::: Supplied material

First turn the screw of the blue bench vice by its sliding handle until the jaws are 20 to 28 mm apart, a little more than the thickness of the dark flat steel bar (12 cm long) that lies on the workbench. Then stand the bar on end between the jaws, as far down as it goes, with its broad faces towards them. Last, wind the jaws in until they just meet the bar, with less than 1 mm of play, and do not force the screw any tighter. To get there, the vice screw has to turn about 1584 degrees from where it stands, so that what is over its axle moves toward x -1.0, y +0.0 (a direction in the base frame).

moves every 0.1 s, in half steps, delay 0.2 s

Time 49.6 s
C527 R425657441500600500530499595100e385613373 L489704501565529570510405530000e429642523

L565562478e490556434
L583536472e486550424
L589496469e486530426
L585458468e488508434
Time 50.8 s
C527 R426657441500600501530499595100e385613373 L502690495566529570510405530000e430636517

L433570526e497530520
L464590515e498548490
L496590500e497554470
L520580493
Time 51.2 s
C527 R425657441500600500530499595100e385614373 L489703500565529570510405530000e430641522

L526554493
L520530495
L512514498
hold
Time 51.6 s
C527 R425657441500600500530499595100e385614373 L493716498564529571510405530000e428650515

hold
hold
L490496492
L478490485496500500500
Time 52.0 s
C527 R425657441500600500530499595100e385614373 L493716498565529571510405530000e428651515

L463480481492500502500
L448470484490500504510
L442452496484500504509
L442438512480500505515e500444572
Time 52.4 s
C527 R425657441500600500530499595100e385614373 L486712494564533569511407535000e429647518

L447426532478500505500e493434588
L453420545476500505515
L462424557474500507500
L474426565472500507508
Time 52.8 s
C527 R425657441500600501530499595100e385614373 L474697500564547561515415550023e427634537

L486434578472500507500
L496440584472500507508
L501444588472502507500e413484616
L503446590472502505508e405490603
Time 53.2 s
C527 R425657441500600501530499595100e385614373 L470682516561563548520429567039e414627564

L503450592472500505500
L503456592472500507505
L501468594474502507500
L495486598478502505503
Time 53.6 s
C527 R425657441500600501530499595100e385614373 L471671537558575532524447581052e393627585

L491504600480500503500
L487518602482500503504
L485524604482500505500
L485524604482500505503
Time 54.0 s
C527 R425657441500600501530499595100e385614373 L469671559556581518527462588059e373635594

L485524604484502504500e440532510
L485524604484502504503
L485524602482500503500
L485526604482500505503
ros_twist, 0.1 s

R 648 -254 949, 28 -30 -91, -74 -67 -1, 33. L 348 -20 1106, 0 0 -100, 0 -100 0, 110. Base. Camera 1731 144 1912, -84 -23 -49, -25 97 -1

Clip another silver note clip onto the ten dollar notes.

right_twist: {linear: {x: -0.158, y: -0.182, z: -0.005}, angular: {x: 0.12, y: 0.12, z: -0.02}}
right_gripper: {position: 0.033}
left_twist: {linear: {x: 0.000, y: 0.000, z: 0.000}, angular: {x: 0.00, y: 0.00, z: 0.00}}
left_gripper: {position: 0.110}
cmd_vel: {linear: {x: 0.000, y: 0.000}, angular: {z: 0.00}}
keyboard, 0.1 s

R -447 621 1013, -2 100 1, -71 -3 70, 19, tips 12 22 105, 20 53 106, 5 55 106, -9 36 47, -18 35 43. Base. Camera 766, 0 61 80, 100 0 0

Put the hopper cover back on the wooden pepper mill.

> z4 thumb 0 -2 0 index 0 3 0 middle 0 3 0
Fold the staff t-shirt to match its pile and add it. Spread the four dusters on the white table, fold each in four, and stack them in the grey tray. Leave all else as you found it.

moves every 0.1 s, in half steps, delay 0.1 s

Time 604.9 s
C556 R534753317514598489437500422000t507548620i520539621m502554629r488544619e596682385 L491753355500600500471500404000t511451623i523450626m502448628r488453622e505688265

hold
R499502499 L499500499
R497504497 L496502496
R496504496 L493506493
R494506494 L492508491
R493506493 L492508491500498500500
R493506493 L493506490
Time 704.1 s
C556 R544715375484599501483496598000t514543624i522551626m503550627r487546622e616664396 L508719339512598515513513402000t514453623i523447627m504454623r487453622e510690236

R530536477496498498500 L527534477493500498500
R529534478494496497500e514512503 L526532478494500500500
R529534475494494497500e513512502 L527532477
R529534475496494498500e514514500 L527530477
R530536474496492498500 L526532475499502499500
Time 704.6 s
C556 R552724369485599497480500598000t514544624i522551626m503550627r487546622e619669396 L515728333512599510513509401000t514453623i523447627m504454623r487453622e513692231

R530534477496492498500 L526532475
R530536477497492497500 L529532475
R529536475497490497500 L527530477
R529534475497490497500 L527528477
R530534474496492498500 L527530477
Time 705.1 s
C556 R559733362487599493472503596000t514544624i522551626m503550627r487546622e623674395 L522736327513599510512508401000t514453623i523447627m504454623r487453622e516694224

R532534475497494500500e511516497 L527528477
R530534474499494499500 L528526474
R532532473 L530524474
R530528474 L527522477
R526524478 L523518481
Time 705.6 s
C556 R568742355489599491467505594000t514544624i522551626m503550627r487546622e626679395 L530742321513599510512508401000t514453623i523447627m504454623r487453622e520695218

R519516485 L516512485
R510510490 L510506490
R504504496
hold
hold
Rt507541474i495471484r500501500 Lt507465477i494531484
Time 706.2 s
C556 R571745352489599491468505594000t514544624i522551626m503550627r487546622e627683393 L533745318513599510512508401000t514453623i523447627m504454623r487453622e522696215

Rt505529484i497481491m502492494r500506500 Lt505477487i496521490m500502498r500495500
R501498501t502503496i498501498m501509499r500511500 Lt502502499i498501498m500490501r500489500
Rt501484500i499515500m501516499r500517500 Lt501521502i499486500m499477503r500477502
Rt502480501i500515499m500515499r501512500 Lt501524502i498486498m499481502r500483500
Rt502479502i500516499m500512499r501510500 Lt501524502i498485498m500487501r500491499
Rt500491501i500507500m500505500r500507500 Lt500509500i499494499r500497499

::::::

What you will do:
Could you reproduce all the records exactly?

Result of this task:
First turn the screw of the blue bench vice by its sliding handle until the jaws are 20 to 28 mm apart, a little more than the thickness of the dark flat steel bar (12 cm long) that lies on the workbench. Then stand the bar on end between the jaws, as far down as it goes, with its broad faces towards them. Last, wind the jaws in until they just meet the bar, with less than 1 mm of play, and do not force the screw any tighter. To get there, the vice screw has to turn about 1584 degrees from where it stands, so that what is over its axle moves toward x -1.0, y +0.0 (a direction in the base frame).

moves every 0.1 s, in half steps, delay 0.2 s

Time 49.6 s
C527 R425657441500600500530499595100e385613373 L489704501565529570510405530000e429642523

L565562478e490556434
L583536472e486550424
L589496469e486530426
L585458468e488508434
Time 50.8 s
C527 R426657441500600501530499595100e385613373 L502690495566529570510405530000e430636517

L433570526e497530520
L464590515e498548490
L496590500e497554470
L520580493
Time 51.2 s
C527 R425657441500600500530499595100e385614373 L489703500565529570510405530000e430641522

L526554493
L520530495
L512514498
hold
Time 51.6 s
C527 R425657441500600500530499595100e385614373 L493716498564529571510405530000e428650515

hold
hold
L490496492
L478490485496500500500
Time 52.0 s
C527 R425657441500600500530499595100e385614373 L493716498565529571510405530000e428651515

L463480481492500502500
L448470484490500504510
L442452496484500504509
L442438512480500505515e500444572
Time 52.4 s
C527 R425657441500600500530499595100e385614373 L486712494564533569511407535000e429647518

L447426532478500505500e493434588
L453420545476500505515
L462424557474500507500
L474426565472500507508
Time 52.8 s
C527 R425657441500600501530499595100e385614373 L474697500564547561515415550023e427634537

L486434578472500507500
L496440584472500507508
L501444588472502507500e413484616
L503446590472502505508e405490603
Time 53.2 s
C527 R425657441500600501530499595100e385614373 L470682516561563548520429567039e414627564

L503450592472500505500
L503456592472500507505
L501468594474502507500
L495486598478502505503
Time 53.6 s
C527 R425657441500600501530499595100e385614373 L471671537558575532524447581052e393627585

L491504600480500503500
L487518602482500503504
L485524604482500505500
L485524604482500505503
Time 54.0 s
C527 R425657441500600501530499595100e385614373 L469671559556581518527462588059e373635594

L485524604484502504500e440532510
L485524604484502504503
L485524602482500503500
L485526604482500505503
ros_twist, 0.1 s

R 648 -254 949, 28 -30 -91, -74 -67 -1, 33. L 348 -20 1106, 0 0 -100, 0 -100 0, 110. Base. Camera 1731 144 1912, -84 -23 -49, -25 97 -1

Clip another silver note clip onto the ten dollar notes.

right_twist: {linear: {x: -0.158, y: -0.182, z: -0.005}, angular: {x: 0.12, y: 0.12, z: -0.02}}
right_gripper: {position: 0.033}
left_twist: {linear: {x: 0.000, y: 0.000, z: 0.000}, angular: {x: 0.00, y: 0.00, z: 0.00}}
left_gripper: {position: 0.110}
cmd_vel: {linear: {x: 0.000, y: 0.000}, angular: {z: 0.00}}
keyboard, 0.1 s

R -447 621 1013, -2 100 1, -71 -3 70, 19, tips 12 22 105, 20 53 106, 5 55 106, -9 36 47, -18 35 43. Base. Camera 766, 0 61 80, 100 0 0

Put the hopper cover back on the wooden pepper mill.

> z4 thumb 0 -2 0 index 0 3 0 middle 0 3 0
Fold the staff t-shirt to match its pile and add it. Spread the four dusters on the white table, fold each in four, and stack them in the grey tray. Leave all else as you found it.

moves every 0.1 s, in half steps, delay 0.1 s

Time 604.9 s
C556 R534753317514598489437500422000t507548620i520539621m502554629r488544619e596682385 L491753355500600500471500404000t511451623i523450626m502448628r488453622e505688265

hold
R499502499 L499500499
R497504497 L496502496
R496504496 L493506493
R494506494 L492508491
R493506493 L492508491500498500500
R493506493 L493506490
Time 704.1 s
C556 R544715375484599501483496598000t514543624i522551626m503550627r487546622e616664396 L508719339512598515513513402000t514453623i523447627m504454623r487453622e510690236

R530536477496498498500 L527534477493500498500
R529534478494496497500e514512503 L526532478494500500500
R529534475494494497500e513512502 L527532477
R529534475496494498500e514514500 L527530477
R530536474496492498500 L526532475499502499500
Time 704.6 s
C556 R552724369485599497480500598000t514544624i522551626m503550627r487546622e619669396 L515728333512599510513509401000t514453623i523447627m504454623r487453622e513692231

R530534477496492498500 L526532475
R530536477497492497500 L529532475
R529536475497490497500 L527530477
R529534475497490497500 L527528477
R530534474496492498500 L527530477
Time 705.1 s
C556 R559733362487599493472503596000t514544624i522551626m503550627r487546622e623674395 L522736327513599510512508401000t514453623i523447627m504454623r487453622e516694224

R532534475497494500500e511516497 L527528477
R530534474499494499500 L528526474
R532532473 L530524474
R530528474 L527522477
R526524478 L523518481
Time 705.6 s
C556 R568742355489599491467505594000t514544624i522551626m503550627r487546622e626679395 L530742321513599510512508401000t514453623i523447627m504454623r487453622e520695218

R519516485 L516512485
R510510490 L510506490
R504504496
hold
hold
Rt507541474i495471484r500501500 Lt507465477i494531484
Time 706.2 s
C556 R571745352489599491468505594000t514544624i522551626m503550627r487546622e627683393 L533745318513599510512508401000t514453623i523447627m504454623r487453622e522696215

Rt505529484i497481491m502492494r500506500 Lt505477487i496521490m500502498r500495500
R501498501t502503496i498501498m501509499r500511500 Lt502502499i498501498m500490501r500489500
Rt501484500i499515500m501516499r500517500 Lt501521502i499486500m499477503r500477502
Rt502480501i500515499m500515499r501512500 Lt501524502i498486498m499481502r500483500
Rt502479502i500516499m500512499r501510500 Lt501524502i498485498m500487501r500491499
Rt500491501i500507500m500505500r500507500 Lt500509500i499494499r500497499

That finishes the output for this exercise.